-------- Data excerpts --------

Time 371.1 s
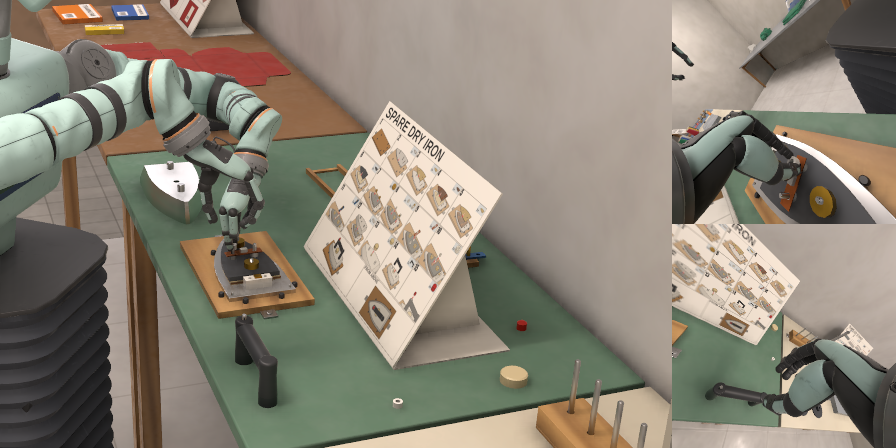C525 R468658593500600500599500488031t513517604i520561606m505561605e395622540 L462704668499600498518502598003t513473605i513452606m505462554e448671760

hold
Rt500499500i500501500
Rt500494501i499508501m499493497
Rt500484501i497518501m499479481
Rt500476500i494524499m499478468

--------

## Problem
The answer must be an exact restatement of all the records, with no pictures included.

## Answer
Time 371.1 s
C525 R468658593500600500599500488031t513517604i520561606m505561605e395622540 L462704668499600498518502598003t513473605i513452606m505462554e448671760

hold
Rt500499500i500501500
Rt500494501i499508501m499493497
Rt500484501i497518501m499479481
Rt500476500i494524499m499478468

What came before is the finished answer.